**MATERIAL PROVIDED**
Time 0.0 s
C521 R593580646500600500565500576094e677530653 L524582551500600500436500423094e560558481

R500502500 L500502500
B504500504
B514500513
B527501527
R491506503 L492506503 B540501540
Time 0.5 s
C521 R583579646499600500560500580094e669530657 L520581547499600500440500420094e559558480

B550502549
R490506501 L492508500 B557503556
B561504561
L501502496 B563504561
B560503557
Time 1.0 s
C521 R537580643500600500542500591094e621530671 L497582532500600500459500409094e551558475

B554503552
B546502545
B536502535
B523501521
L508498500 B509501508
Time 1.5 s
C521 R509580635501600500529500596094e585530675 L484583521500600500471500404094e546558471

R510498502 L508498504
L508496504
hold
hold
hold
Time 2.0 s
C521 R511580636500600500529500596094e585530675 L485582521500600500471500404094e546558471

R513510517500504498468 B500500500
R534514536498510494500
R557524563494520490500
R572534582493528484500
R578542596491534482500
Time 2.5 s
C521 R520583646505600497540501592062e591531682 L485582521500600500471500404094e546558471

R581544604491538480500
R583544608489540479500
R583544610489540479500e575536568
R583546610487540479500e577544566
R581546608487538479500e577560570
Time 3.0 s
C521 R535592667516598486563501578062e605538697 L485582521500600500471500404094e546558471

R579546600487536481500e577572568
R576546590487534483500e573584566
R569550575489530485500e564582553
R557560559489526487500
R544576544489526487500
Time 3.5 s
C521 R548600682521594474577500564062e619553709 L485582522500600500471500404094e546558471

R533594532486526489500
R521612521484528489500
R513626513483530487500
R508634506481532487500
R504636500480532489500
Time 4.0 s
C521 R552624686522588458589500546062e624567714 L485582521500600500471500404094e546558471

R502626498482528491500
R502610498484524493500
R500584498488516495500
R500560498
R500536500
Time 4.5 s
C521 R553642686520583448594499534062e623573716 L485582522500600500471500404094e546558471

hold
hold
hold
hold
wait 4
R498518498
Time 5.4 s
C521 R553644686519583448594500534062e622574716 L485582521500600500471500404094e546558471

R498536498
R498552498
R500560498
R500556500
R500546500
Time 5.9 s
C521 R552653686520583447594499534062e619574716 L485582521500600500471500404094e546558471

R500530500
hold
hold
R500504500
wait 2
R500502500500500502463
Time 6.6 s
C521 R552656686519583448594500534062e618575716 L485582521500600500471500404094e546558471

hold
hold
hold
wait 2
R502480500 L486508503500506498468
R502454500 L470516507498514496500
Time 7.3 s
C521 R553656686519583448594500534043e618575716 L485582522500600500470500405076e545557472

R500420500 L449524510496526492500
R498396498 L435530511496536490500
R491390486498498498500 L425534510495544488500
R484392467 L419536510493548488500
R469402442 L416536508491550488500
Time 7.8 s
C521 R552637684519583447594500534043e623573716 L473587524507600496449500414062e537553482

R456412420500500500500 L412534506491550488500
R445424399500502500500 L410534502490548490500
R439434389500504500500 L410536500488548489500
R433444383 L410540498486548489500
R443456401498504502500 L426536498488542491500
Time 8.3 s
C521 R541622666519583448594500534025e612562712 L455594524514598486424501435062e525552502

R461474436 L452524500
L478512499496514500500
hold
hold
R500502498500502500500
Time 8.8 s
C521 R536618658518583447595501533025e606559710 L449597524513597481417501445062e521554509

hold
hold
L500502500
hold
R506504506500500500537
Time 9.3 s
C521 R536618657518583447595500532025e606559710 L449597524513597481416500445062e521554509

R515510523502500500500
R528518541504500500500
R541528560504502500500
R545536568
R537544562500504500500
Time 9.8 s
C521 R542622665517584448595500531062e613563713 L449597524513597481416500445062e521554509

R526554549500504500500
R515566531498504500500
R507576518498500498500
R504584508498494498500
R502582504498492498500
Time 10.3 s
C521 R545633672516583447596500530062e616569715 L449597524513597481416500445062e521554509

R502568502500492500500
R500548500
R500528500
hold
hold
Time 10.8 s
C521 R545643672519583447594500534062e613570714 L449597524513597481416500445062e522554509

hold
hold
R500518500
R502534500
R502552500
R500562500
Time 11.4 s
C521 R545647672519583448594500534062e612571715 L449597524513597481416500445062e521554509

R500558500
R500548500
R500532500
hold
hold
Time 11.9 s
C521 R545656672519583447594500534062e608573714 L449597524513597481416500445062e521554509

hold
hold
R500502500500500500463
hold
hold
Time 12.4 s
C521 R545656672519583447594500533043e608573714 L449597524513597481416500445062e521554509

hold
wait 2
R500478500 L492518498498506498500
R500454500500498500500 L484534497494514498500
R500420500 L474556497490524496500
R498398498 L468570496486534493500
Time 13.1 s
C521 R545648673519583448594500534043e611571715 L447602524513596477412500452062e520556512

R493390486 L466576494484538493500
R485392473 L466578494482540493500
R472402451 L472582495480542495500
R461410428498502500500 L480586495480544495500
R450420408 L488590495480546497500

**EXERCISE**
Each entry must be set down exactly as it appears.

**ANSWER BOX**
Time 0.0 s
C521 R593580646500600500565500576094e677530653 L524582551500600500436500423094e560558481

R500502500 L500502500
B504500504
B514500513
B527501527
R491506503 L492506503 B540501540
Time 0.5 s
C521 R583579646499600500560500580094e669530657 L520581547499600500440500420094e559558480

B550502549
R490506501 L492508500 B557503556
B561504561
L501502496 B563504561
B560503557
Time 1.0 s
C521 R537580643500600500542500591094e621530671 L497582532500600500459500409094e551558475

B554503552
B546502545
B536502535
B523501521
L508498500 B509501508
Time 1.5 s
C521 R509580635501600500529500596094e585530675 L484583521500600500471500404094e546558471

R510498502 L508498504
L508496504
hold
hold
hold
Time 2.0 s
C521 R511580636500600500529500596094e585530675 L485582521500600500471500404094e546558471

R513510517500504498468 B500500500
R534514536498510494500
R557524563494520490500
R572534582493528484500
R578542596491534482500
Time 2.5 s
C521 R520583646505600497540501592062e591531682 L485582521500600500471500404094e546558471

R581544604491538480500
R583544608489540479500
R583544610489540479500e575536568
R583546610487540479500e577544566
R581546608487538479500e577560570
Time 3.0 s
C521 R535592667516598486563501578062e605538697 L485582521500600500471500404094e546558471

R579546600487536481500e577572568
R576546590487534483500e573584566
R569550575489530485500e564582553
R557560559489526487500
R544576544489526487500
Time 3.5 s
C521 R548600682521594474577500564062e619553709 L485582522500600500471500404094e546558471

R533594532486526489500
R521612521484528489500
R513626513483530487500
R508634506481532487500
R504636500480532489500
Time 4.0 s
C521 R552624686522588458589500546062e624567714 L485582521500600500471500404094e546558471

R502626498482528491500
R502610498484524493500
R500584498488516495500
R500560498
R500536500
Time 4.5 s
C521 R553642686520583448594499534062e623573716 L485582522500600500471500404094e546558471

hold
hold
hold
hold
wait 4
R498518498
Time 5.4 s
C521 R553644686519583448594500534062e622574716 L485582521500600500471500404094e546558471

R498536498
R498552498
R500560498
R500556500
R500546500
Time 5.9 s
C521 R552653686520583447594499534062e619574716 L485582521500600500471500404094e546558471

R500530500
hold
hold
R500504500
wait 2
R500502500500500502463
Time 6.6 s
C521 R552656686519583448594500534062e618575716 L485582521500600500471500404094e546558471

hold
hold
hold
wait 2
R502480500 L486508503500506498468
R502454500 L470516507498514496500
Time 7.3 s
C521 R553656686519583448594500534043e618575716 L485582522500600500470500405076e545557472

R500420500 L449524510496526492500
R498396498 L435530511496536490500
R491390486498498498500 L425534510495544488500
R484392467 L419536510493548488500
R469402442 L416536508491550488500
Time 7.8 s
C521 R552637684519583447594500534043e623573716 L473587524507600496449500414062e537553482

R456412420500500500500 L412534506491550488500
R445424399500502500500 L410534502490548490500
R439434389500504500500 L410536500488548489500
R433444383 L410540498486548489500
R443456401498504502500 L426536498488542491500
Time 8.3 s
C521 R541622666519583448594500534025e612562712 L455594524514598486424501435062e525552502

R461474436 L452524500
L478512499496514500500
hold
hold
R500502498500502500500
Time 8.8 s
C521 R536618658518583447595501533025e606559710 L449597524513597481417501445062e521554509

hold
hold
L500502500
hold
R506504506500500500537
Time 9.3 s
C521 R536618657518583447595500532025e606559710 L449597524513597481416500445062e521554509

R515510523502500500500
R528518541504500500500
R541528560504502500500
R545536568
R537544562500504500500
Time 9.8 s
C521 R542622665517584448595500531062e613563713 L449597524513597481416500445062e521554509

R526554549500504500500
R515566531498504500500
R507576518498500498500
R504584508498494498500
R502582504498492498500
Time 10.3 s
C521 R545633672516583447596500530062e616569715 L449597524513597481416500445062e521554509

R502568502500492500500
R500548500
R500528500
hold
hold
Time 10.8 s
C521 R545643672519583447594500534062e613570714 L449597524513597481416500445062e522554509

hold
hold
R500518500
R502534500
R502552500
R500562500
Time 11.4 s
C521 R545647672519583448594500534062e612571715 L449597524513597481416500445062e521554509

R500558500
R500548500
R500532500
hold
hold
Time 11.9 s
C521 R545656672519583447594500534062e608573714 L449597524513597481416500445062e521554509

hold
hold
R500502500500500500463
hold
hold
Time 12.4 s
C521 R545656672519583447594500533043e608573714 L449597524513597481416500445062e521554509

hold
wait 2
R500478500 L492518498498506498500
R500454500500498500500 L484534497494514498500
R500420500 L474556497490524496500
R498398498 L468570496486534493500
Time 13.1 s
C521 R545648673519583448594500534043e611571715 L447602524513596477412500452062e520556512

R493390486 L466576494484538493500
R485392473 L466578494482540493500
R472402451 L472582495480542495500
R461410428498502500500 L480586495480544495500
R450420408 L488590495480546497500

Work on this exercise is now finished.